Pınar, Özgecan, Bahar, Sultan gibi birçok kadının isimleri farklı fakat kaderleri aynı. Türkiye’nin kanayan yarası kadın cinayetleri her geçen gün daha da içimizi acıtıyor. Tablo öyle acı ki… Hemen hemen hergün vahşice öldürülen ya da yaralanan bir kadın ismi duyuyoruz. Peki, kadına şiddetin temelinde hangi dürtüler var? Ünlü, zengin ya da sıradan hiç fark etmeksizin erkekler neden kadına şiddet konusunda sabıkalı? Şiddete eğilimli erkek çocuklarında neler oluyor? Uzmanlar, çocukların bilinçaltında erkek cinselliğini, reddedilme korkusu ve üstünlükle birlikte algıladığını, kendinden aşağı gösterilen kadın cinsiyeti tarafından reddedilmeye tahammül edemediğini belirtiyor ve kadına şiddetle ilgili vahşi tabloların oluşmasında ” bilinçaltı” nın etkisini vurguluyor.
Türkiye’nin kanayan yarası kadın cinayetleri her gecen gün artıyor. Peki bu şiddetin temelinde ne var?Aslında, şiddet genellikle bir anda ortaya çıkmıyor. Bilinçaltında bir şekilde bastırılmış şekilde duruyor. Bazı olaylar burada uykuda duran şiddeti uyandırıyor. Uzmanlar bu sorunun bu noktada çözümlenmesi gerektiğini vurguluyor.
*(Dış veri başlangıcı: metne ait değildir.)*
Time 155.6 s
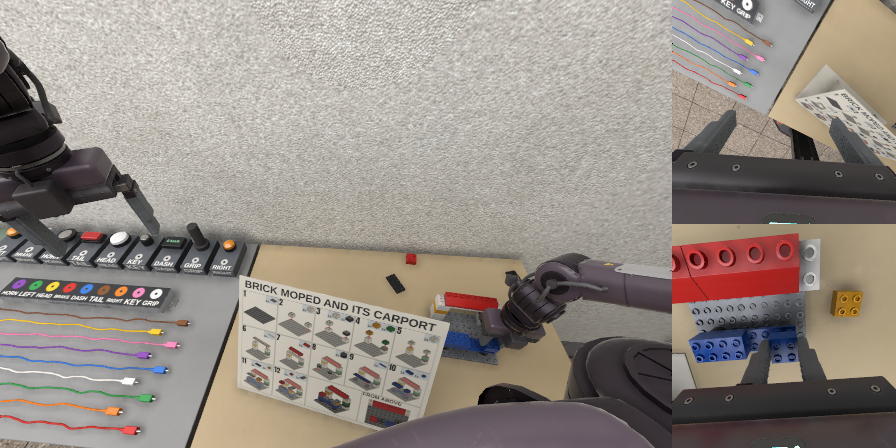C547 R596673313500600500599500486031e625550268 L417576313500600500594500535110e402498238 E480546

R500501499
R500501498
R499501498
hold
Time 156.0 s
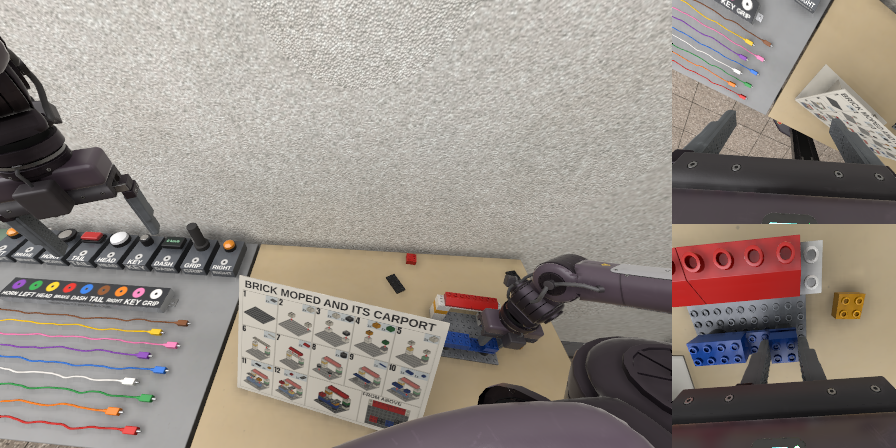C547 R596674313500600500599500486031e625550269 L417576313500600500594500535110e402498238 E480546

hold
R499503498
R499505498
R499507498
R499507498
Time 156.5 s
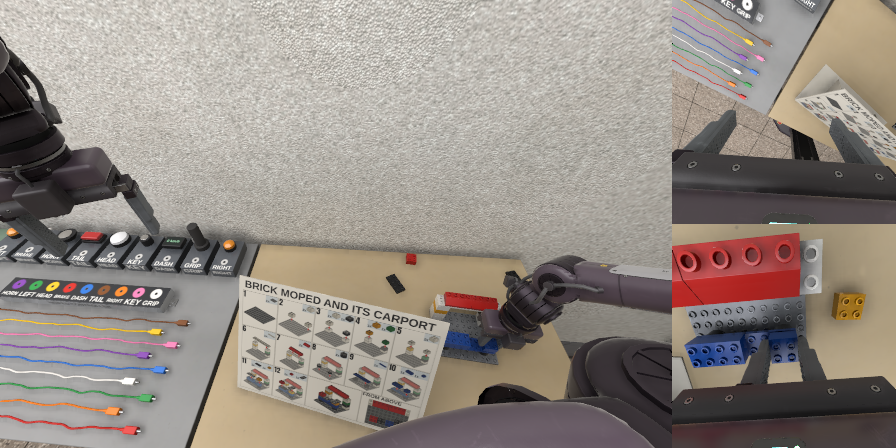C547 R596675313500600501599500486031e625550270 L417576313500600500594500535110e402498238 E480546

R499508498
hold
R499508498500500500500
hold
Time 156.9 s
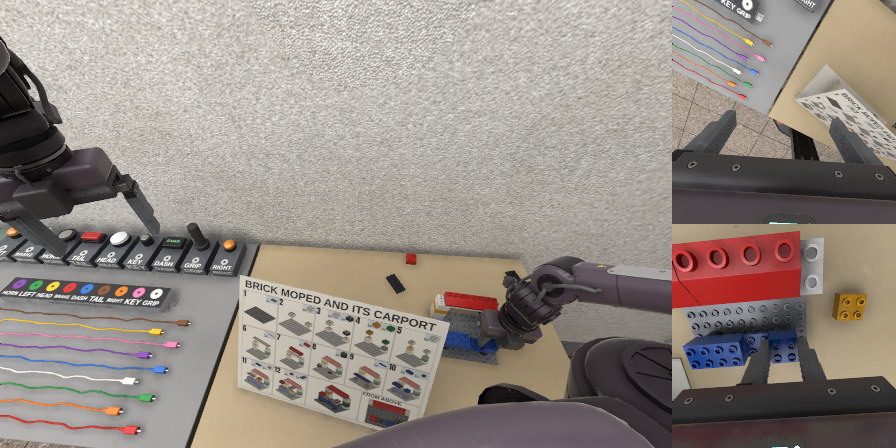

Şiddet Aslında Bir Korku İşareti
Şiddetin aslında bir korku işareti olduğuna vurgu yapan Bilinçaltı Uzmanı Lily Lale Yılmaz, ” Kişi o anda korktuğu için şiddete başvurur, çünkü konuşup ikna etme yeteneği olmadığı için elinde başka bir yol yoktur. Üstelik karşısındaki savunmasız ise, çocuk ve kadın gibi, bu dürtü daha da çok harekete geçiyor. 0-6 yaş arasında kişiliğimiz şekilleniyor. O yıllarda aldığımız kararlar bizi yönetiyor. Aileden şiddet gören çocuk yada annesinin babası tarafından şiddete maruz kaldığını izleyerek büyüyen erkek çocuk bunu doğal kabul ediyor ve elbetteki büyüyünce doğal bir şekilde uyguluyor. Üzerine bir de reddedilme korkusu oluşturup büyüttüyse ve narsist bir kişilik ise şiddete çok sık başvuruyor. Yapılan çalışmalardaki oranlara göre %40 narsistlerin otoritesini kaybetme korkusuyla şiddete başvurduğunu gösteriyor.. Dikkat edilirse, şiddete uğrayan kadın erkeğe “hayır” demiştir. Otoritesinin elden gittiğini hisseden ilkel kalmış erkek kolaylıkla şiddete başvurur. Bu tip erkeklerin içinde büyük bir “yetersizlik duygusu, değersizlik duygusu” vardır. ” ifadelerini kullandı.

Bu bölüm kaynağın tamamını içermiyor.